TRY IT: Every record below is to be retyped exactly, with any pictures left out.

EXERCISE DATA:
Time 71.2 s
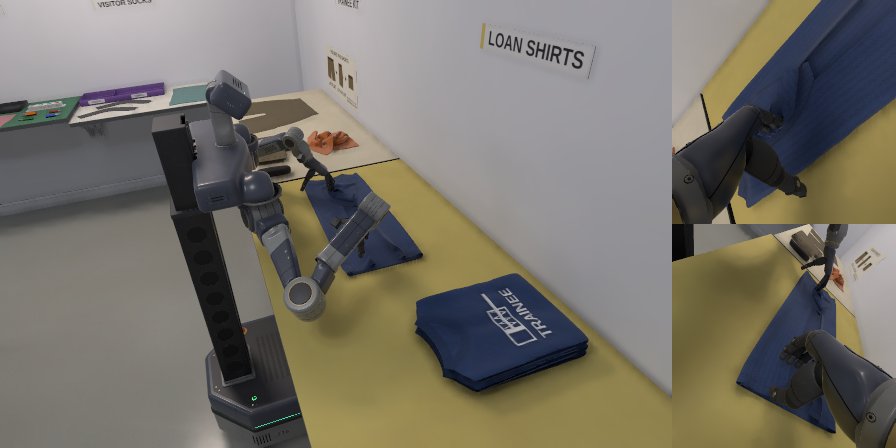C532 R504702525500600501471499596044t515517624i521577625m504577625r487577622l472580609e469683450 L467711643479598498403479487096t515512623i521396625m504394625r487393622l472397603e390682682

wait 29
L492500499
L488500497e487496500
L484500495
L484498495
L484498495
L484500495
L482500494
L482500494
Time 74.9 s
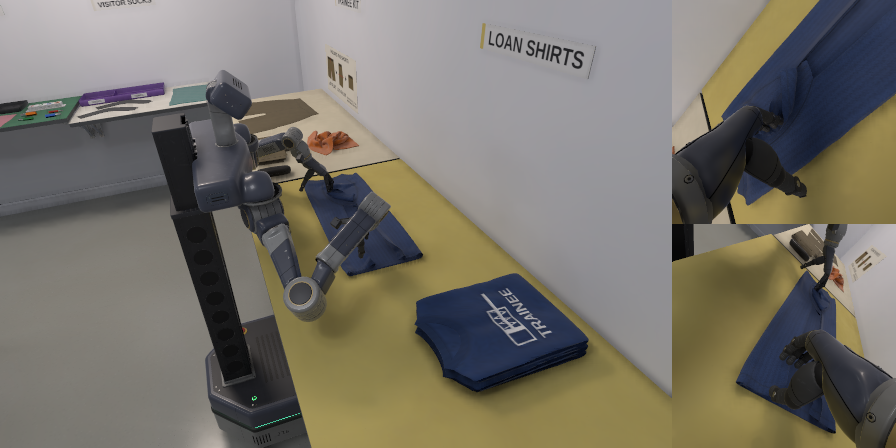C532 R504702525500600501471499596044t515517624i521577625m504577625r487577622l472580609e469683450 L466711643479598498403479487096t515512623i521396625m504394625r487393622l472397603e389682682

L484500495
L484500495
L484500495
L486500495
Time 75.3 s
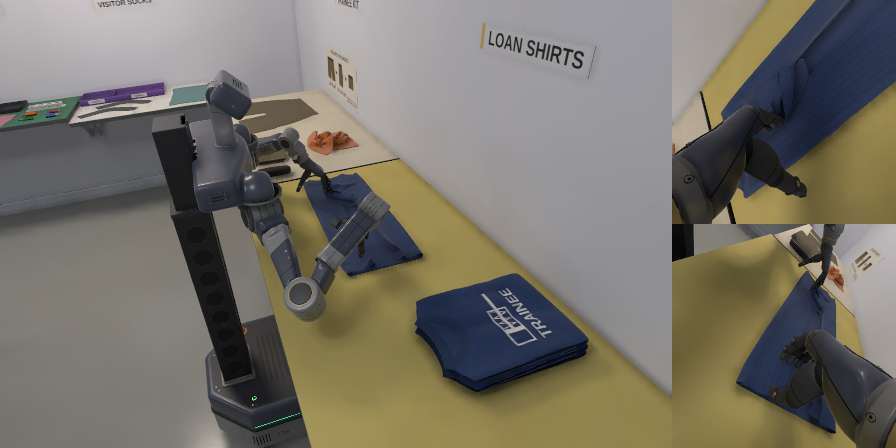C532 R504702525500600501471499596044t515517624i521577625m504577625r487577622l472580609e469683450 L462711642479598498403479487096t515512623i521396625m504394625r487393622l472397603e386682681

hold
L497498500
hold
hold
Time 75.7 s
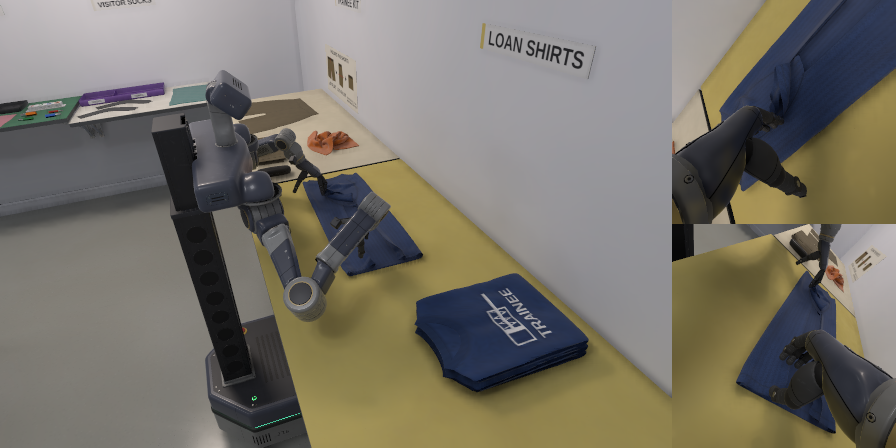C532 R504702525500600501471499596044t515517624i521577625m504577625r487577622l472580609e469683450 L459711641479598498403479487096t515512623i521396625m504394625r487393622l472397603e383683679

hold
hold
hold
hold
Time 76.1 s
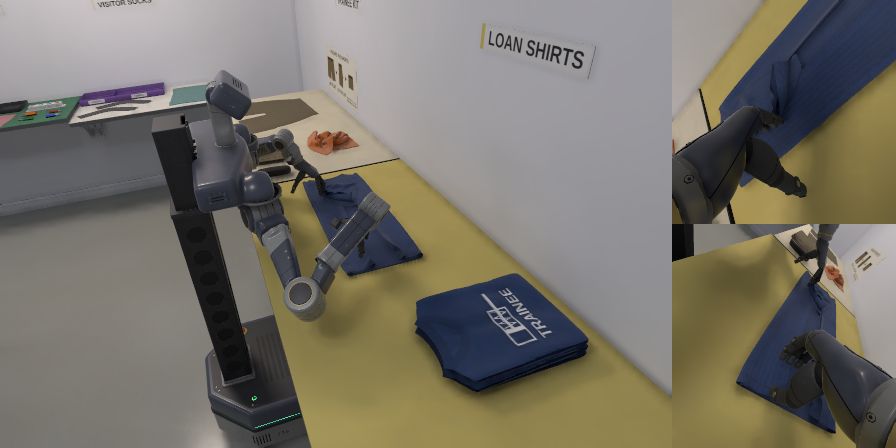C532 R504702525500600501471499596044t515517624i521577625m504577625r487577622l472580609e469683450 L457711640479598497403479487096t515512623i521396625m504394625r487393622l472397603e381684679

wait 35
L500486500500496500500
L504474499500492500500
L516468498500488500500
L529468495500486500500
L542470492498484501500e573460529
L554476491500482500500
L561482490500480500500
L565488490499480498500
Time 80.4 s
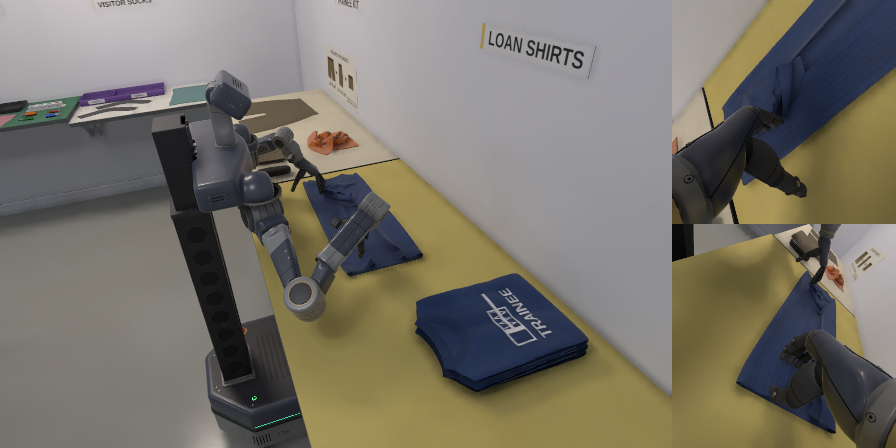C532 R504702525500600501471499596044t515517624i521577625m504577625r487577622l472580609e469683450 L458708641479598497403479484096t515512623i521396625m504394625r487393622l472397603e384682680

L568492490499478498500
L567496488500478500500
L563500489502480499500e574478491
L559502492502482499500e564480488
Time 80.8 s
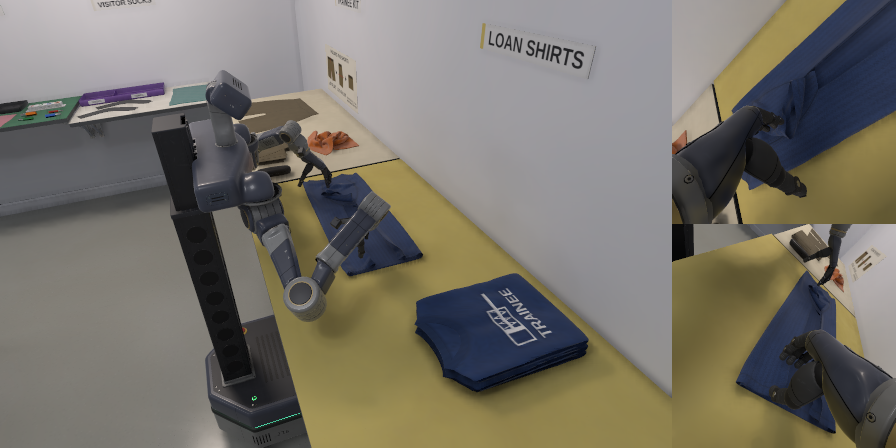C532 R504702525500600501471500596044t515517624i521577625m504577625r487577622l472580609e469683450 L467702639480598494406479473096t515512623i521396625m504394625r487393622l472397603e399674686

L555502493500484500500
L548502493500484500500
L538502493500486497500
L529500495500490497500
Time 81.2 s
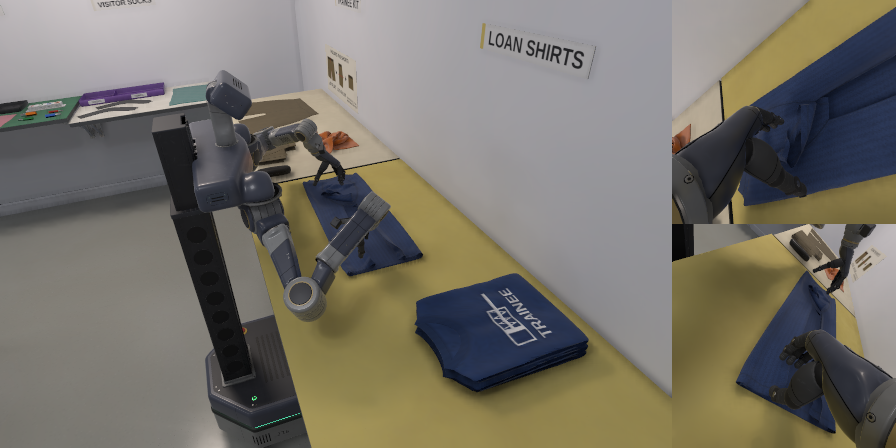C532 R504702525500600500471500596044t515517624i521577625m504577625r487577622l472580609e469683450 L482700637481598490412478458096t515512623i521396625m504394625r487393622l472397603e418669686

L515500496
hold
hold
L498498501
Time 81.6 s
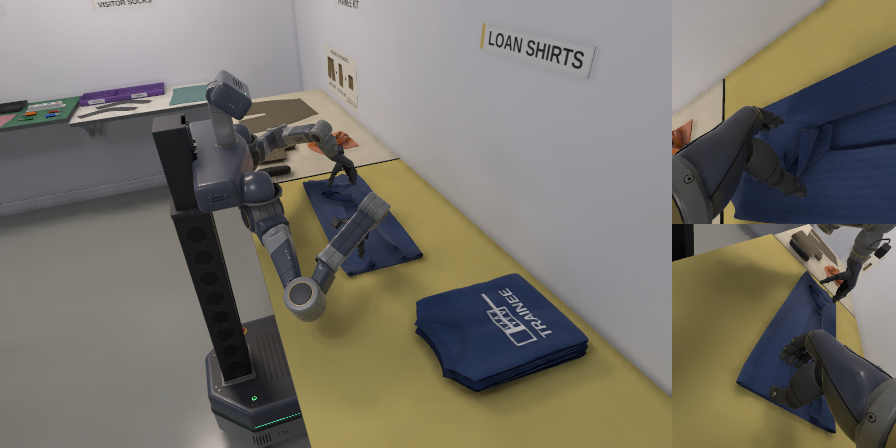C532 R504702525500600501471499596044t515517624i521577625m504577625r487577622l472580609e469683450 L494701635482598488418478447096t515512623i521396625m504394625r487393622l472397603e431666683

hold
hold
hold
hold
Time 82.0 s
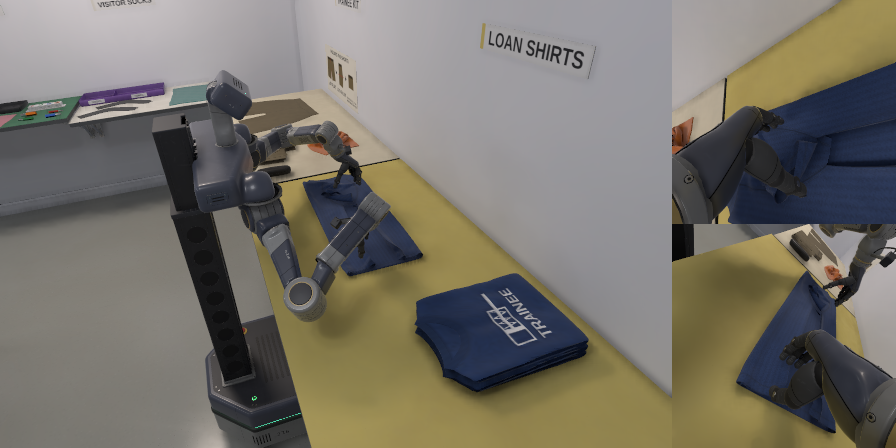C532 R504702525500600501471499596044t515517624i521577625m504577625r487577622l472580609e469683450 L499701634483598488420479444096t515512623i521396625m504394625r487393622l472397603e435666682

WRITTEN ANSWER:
Time 71.2 s
C532 R504702525500600501471499596044t515517624i521577625m504577625r487577622l472580609e469683450 L467711643479598498403479487096t515512623i521396625m504394625r487393622l472397603e390682682

wait 29
L492500499
L488500497e487496500
L484500495
L484498495
L484498495
L484500495
L482500494
L482500494
Time 74.9 s
C532 R504702525500600501471499596044t515517624i521577625m504577625r487577622l472580609e469683450 L466711643479598498403479487096t515512623i521396625m504394625r487393622l472397603e389682682

L484500495
L484500495
L484500495
L486500495
Time 75.3 s
C532 R504702525500600501471499596044t515517624i521577625m504577625r487577622l472580609e469683450 L462711642479598498403479487096t515512623i521396625m504394625r487393622l472397603e386682681

hold
L497498500
hold
hold
Time 75.7 s
C532 R504702525500600501471499596044t515517624i521577625m504577625r487577622l472580609e469683450 L459711641479598498403479487096t515512623i521396625m504394625r487393622l472397603e383683679

hold
hold
hold
hold
Time 76.1 s
C532 R504702525500600501471499596044t515517624i521577625m504577625r487577622l472580609e469683450 L457711640479598497403479487096t515512623i521396625m504394625r487393622l472397603e381684679

wait 35
L500486500500496500500
L504474499500492500500
L516468498500488500500
L529468495500486500500
L542470492498484501500e573460529
L554476491500482500500
L561482490500480500500
L565488490499480498500
Time 80.4 s
C532 R504702525500600501471499596044t515517624i521577625m504577625r487577622l472580609e469683450 L458708641479598497403479484096t515512623i521396625m504394625r487393622l472397603e384682680

L568492490499478498500
L567496488500478500500
L563500489502480499500e574478491
L559502492502482499500e564480488
Time 80.8 s
C532 R504702525500600501471500596044t515517624i521577625m504577625r487577622l472580609e469683450 L467702639480598494406479473096t515512623i521396625m504394625r487393622l472397603e399674686

L555502493500484500500
L548502493500484500500
L538502493500486497500
L529500495500490497500
Time 81.2 s
C532 R504702525500600500471500596044t515517624i521577625m504577625r487577622l472580609e469683450 L482700637481598490412478458096t515512623i521396625m504394625r487393622l472397603e418669686

L515500496
hold
hold
L498498501
Time 81.6 s
C532 R504702525500600501471499596044t515517624i521577625m504577625r487577622l472580609e469683450 L494701635482598488418478447096t515512623i521396625m504394625r487393622l472397603e431666683

hold
hold
hold
hold
Time 82.0 s
C532 R504702525500600501471499596044t515517624i521577625m504577625r487577622l472580609e469683450 L499701634483598488420479444096t515512623i521396625m504394625r487393622l472397603e435666682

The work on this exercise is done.